Meet Peter Kang, M.D., Pediatric Neurology Chief
The University of Florida College of Medicine welcomed Peter Kang, M.D., as the new chief of pediatric neurology last month. Previously an associate professor of neurology at Harvard Medical School, Kang was also the director of the electromyography laboratory at Boston Children’s Hospital, where he cared for children with neuromuscular diseases and performed electrophysiologic diagnostic studies. He also started a research laboratory, which he will expand at UF, focusing on the genetics of muscular dystrophy and other pediatric neuromuscular disorders. Kang serves as the principal investigator on grants from the National Institutes of Health and the Muscular Dystrophy Association.
Q & A with Dr. Kang:
A: During medical school, I found both neurology and pediatrics to be rewarding, and was having trouble deciding between them. Then I had the good fortune of taking an elective in pediatric neurology and realized that I could combine the two and not have to choose between them. That elective was the most interesting experience I had during medical school, and the decision was easy after that.
Q: What opportunities at UF Health Shands Children’s Hospital were most intriguing to you?
A: UF Health Shands Children’s Hospital is at a major inflection point in its history, and this is a fabulous time to be here.
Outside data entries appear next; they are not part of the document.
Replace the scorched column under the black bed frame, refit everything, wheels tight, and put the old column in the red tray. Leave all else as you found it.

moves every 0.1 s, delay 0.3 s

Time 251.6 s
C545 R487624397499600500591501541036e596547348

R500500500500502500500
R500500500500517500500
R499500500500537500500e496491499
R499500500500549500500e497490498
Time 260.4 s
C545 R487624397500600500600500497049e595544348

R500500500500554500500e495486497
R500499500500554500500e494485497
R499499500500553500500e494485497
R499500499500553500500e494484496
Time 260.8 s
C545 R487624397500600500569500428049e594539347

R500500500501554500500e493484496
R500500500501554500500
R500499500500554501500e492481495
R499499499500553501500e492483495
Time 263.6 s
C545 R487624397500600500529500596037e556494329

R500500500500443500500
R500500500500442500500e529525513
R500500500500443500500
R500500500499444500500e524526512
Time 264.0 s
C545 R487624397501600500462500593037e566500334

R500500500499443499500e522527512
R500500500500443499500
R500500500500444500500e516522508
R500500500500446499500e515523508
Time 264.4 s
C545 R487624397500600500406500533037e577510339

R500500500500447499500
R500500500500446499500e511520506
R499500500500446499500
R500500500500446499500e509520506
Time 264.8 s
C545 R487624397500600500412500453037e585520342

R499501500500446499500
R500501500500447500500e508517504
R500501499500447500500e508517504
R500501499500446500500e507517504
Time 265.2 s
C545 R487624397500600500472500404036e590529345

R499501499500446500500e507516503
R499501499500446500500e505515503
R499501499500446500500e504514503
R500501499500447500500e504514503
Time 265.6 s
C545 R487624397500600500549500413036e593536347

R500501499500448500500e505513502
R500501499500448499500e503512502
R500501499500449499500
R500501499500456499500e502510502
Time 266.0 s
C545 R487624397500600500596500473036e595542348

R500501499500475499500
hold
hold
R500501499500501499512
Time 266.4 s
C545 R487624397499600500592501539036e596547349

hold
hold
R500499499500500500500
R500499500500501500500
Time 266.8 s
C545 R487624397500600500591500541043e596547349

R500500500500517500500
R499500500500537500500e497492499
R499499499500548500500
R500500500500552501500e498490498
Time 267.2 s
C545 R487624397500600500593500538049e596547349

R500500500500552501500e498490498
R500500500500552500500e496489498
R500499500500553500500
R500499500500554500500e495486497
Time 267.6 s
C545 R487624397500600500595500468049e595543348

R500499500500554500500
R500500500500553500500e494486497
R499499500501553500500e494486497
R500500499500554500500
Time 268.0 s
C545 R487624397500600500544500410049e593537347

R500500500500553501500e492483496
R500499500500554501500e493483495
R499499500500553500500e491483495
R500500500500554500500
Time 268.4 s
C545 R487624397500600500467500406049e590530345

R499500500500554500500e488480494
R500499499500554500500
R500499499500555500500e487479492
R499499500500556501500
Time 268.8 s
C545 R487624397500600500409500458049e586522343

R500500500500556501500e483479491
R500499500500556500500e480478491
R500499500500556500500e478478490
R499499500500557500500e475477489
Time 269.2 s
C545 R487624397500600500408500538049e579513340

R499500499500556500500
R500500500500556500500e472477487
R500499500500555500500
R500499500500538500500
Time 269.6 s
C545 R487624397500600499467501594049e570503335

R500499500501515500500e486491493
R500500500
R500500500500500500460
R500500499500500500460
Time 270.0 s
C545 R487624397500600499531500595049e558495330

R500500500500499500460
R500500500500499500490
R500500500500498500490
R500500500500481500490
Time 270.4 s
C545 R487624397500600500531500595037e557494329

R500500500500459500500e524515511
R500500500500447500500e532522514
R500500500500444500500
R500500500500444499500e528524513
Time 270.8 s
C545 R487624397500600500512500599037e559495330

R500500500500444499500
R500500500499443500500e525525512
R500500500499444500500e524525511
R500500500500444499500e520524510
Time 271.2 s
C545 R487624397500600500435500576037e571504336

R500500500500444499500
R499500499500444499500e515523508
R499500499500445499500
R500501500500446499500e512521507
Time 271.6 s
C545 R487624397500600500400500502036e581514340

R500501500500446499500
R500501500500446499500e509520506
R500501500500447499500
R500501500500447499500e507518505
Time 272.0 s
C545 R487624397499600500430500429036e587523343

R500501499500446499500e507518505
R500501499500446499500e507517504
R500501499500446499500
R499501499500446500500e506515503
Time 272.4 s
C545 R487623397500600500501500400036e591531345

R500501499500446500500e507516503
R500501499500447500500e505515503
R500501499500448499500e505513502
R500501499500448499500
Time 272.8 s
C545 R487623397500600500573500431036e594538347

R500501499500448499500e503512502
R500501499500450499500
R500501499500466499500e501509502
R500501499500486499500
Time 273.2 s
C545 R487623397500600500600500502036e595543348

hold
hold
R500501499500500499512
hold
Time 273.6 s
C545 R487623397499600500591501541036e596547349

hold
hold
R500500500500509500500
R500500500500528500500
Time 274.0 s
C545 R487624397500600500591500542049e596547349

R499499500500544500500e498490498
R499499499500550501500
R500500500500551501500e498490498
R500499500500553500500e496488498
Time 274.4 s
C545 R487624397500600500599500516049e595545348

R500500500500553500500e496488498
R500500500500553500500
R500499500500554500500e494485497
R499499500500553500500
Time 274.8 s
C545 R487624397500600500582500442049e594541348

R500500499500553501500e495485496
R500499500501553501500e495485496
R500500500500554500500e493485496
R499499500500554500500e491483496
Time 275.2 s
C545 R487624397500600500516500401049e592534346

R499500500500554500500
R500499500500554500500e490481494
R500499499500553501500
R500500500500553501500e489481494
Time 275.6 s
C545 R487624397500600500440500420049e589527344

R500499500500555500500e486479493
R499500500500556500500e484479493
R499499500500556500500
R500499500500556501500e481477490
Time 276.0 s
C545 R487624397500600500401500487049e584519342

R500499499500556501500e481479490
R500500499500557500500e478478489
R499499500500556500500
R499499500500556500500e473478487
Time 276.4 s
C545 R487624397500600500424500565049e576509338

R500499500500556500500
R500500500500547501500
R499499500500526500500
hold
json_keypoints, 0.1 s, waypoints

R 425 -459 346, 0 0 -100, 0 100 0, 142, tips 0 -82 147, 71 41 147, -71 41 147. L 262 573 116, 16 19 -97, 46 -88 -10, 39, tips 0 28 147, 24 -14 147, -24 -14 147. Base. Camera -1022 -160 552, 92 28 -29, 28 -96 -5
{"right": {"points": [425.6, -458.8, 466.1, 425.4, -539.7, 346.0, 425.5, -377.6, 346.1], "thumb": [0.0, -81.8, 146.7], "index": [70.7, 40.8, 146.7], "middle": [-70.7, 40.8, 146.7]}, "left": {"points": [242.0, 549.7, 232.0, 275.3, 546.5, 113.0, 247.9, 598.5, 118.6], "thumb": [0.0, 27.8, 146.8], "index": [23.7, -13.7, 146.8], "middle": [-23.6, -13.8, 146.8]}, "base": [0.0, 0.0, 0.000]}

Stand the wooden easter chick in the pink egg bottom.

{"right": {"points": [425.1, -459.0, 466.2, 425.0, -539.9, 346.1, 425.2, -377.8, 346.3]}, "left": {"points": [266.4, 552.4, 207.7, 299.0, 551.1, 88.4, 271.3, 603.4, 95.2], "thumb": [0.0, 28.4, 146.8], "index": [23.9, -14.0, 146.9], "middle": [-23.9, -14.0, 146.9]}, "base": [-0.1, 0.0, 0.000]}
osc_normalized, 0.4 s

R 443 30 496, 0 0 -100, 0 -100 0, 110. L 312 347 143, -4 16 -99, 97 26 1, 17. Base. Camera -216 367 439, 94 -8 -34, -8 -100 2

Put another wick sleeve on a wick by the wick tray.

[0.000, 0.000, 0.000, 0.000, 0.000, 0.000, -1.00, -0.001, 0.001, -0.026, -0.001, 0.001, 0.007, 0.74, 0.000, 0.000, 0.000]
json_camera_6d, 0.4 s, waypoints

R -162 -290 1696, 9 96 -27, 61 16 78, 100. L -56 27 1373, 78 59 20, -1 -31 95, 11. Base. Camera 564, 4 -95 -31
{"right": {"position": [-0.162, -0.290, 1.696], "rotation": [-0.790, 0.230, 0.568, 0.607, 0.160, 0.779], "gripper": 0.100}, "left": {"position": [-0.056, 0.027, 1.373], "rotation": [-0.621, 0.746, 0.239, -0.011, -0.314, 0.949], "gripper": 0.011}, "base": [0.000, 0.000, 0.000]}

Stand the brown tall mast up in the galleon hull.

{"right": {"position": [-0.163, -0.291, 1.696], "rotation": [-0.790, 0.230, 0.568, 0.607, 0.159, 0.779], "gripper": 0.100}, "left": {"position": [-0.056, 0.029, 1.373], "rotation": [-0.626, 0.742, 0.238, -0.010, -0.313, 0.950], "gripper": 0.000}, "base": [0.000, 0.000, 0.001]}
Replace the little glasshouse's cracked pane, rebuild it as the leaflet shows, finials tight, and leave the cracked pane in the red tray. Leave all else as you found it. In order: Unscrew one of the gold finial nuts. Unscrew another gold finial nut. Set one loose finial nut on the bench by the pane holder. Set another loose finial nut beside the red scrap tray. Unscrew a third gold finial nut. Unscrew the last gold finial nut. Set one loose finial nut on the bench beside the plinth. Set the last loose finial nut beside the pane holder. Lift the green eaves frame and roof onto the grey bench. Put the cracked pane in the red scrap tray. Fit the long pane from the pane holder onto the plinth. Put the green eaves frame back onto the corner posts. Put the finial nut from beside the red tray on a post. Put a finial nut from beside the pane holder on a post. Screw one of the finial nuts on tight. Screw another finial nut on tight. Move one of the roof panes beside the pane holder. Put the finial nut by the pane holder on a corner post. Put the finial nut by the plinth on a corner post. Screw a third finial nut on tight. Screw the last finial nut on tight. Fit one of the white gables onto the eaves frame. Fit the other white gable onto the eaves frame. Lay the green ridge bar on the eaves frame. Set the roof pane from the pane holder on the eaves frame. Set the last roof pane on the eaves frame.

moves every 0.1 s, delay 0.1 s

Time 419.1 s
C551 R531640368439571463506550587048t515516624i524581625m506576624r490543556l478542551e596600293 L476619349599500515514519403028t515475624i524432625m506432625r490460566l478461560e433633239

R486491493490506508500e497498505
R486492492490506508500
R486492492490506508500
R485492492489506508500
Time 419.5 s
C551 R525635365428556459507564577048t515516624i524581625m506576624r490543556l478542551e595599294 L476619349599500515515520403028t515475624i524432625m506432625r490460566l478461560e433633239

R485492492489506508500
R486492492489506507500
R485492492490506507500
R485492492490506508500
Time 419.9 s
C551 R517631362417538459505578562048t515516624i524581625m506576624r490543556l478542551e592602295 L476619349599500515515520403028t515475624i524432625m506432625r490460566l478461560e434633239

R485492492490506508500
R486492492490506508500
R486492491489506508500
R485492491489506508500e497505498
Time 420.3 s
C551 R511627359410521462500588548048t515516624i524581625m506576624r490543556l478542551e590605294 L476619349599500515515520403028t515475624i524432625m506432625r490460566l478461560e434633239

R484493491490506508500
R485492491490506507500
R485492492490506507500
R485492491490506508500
I see many opportunities to help the division of pediatric neurology grow and diversify. I am also intrigued by the opportunity to help build an integrated pediatric neuromuscular group, with strengths in both clinical care and laboratory research. There is a great need for high quality health care among children and adolescents with neuromuscular disorders such as muscular dystrophy, myasthenia gravis and various nerve disorders. I am excited about the opportunity to collaborate on research projects with a top-notch neuromuscular research group that is already in place at UF Health Shands Children’s Hospital. I hope that my research activities will help advance the health of children through discoveries in the genetic underpinnings of muscular dystrophy.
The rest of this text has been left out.